901 West Pratt St., Baltimore, MD 21223
Detailed Information

Name: BOMX #143, Blue Drucker

Other Numbers: PRR No. 8241 (Alliance Inn), PRR No. 8241 (Jacob J. Vandergrift), PRR. No. 1503, PC No. 1503, SEMTA No. 103 (Pontiac), MARC No. 143

Railroad of Record: Baltimore & Ohio Railroad Museum

Type of Car: 21-Roomette Sleeper Car; Passenger Coach

Manufactured by: BUDD Company

Date Built: 1949

In 1949, the Pennsylvania Railroad ordered fifty class PS21B sleeper cars. Each was built as a twenty-one roomette and numbered 8241-8290. Each was given the name of an inn and dubbed the "Inn Series." The chosen livery was the traditional tuscan red body with gold lettering. The first in its class, No. 8241 was named Alliance Inn. In August 1958, the Alliance Inn was renamed Jacob J. Vandergrift.

In 1963, the Pennsylvania Railroad sought to replace its aging P-70 coaches for the New York World's Fair. They went to work and rebuilt forty-eight cars as passenger coaches, renumbering them 1500-1547.When PRR No. 1503 emerged from the shops, it had sixty four seats and a small twelve seat lounge at one end. The car featured a simple stainless steel body with standard PRR logos on each end and no longer had a specific name. On October 9, the rebuilt coach began serving the area between New York and Washington, D.C. The fair took place over two separate six-month seasons, April - October of 1964 and 1965.

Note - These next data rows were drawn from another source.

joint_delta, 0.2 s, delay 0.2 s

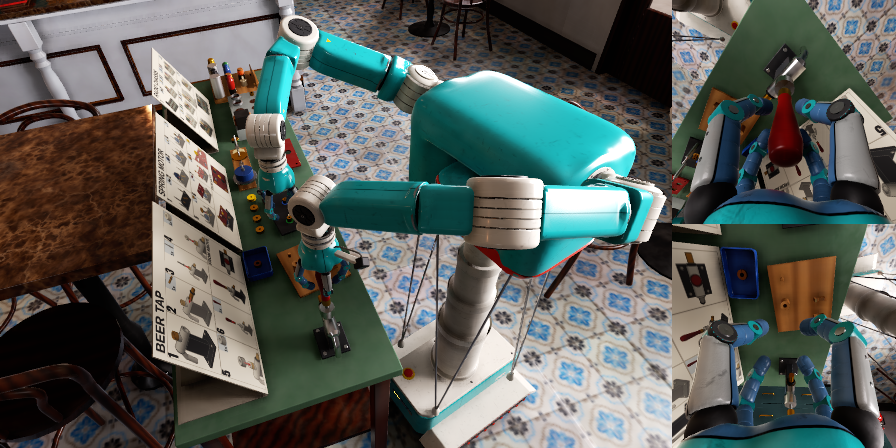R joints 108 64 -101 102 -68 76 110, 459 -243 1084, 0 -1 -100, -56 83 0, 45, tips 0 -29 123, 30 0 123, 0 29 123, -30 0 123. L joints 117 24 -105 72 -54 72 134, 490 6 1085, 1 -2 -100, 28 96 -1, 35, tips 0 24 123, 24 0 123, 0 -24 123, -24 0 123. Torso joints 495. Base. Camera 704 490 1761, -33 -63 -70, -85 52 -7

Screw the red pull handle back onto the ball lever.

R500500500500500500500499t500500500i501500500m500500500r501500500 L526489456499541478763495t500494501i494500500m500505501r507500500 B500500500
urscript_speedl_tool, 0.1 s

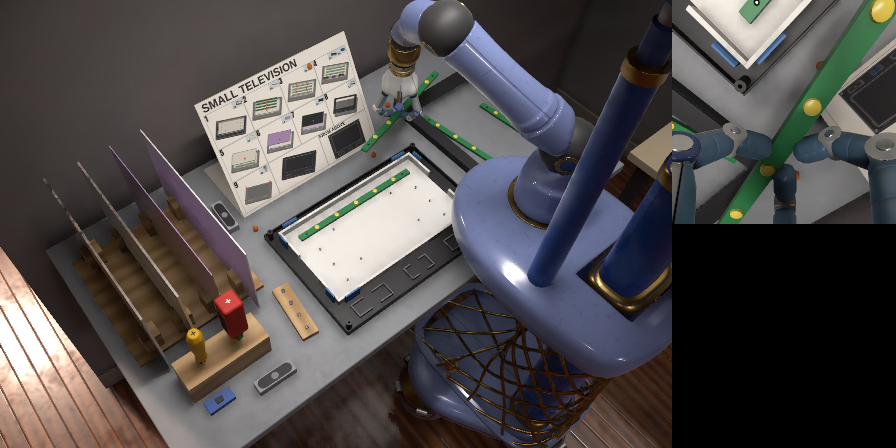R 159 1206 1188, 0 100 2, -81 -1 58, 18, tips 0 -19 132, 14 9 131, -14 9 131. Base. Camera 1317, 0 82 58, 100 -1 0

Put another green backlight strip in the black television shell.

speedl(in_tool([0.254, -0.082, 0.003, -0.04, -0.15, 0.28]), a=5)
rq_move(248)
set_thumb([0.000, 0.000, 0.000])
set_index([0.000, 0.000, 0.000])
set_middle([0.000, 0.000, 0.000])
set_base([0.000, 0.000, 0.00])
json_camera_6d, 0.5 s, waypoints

On February 1, 1968, the Pennsylvania and New York Central Railroad merged to form what would be known as the Penn Central Transportation Company (PC). The coach was re-designated as PC No. 1503. On June 5, Robert F. Kennedy, a leading candidate for President of the United States, was assassinated at the Ambassador Hotel in Los Angeles. Kennedy passed away the following morning. His body was placed in St. Patrick's Cathedral in Manhattan.

On June 8, a twenty-one car funeral train was assembled. The train was bound for Washington, D.C. Kennedy was placed in the trailing car: PRR No. 120, Philadelphia. In the thirteenth position on the train was PC No. 1503. Due to the thousands of people who turned out to see the funeral train pass, the train arrived four hours late.

In 1976, Southeast Michigan Transport Authority (SEMTA) purchased twelve of the PC 1500 series coaches. Former No. 1503 was re-numbered to 103 and renamed Pontiac. It was purchased by the Maryland Department of Transportation in 1979 and rebuilt with Head-End-Power by General Electric in 1980. In 1994, electric sliding vestibule doors were added by Transportation and Transit Associates (TTA), to comply with Americans with Disabilities Act.

The No. 143 serviced Maryland Area Rail Commuter (MARC) as a part of their heritage fleet. Rebuilt to hold eighty two seats, the car was used as a commuter coach for many years. The No. 143 was retired in 2001 and stored at their Brunswick, Maryland facility until it was donated to the B&O Railroad Museum in 2005. The car was re-designated as BOMX No. 143, Blue Drucker in 2013. The coach is used daily to transport museum visitors on the Mile One Express.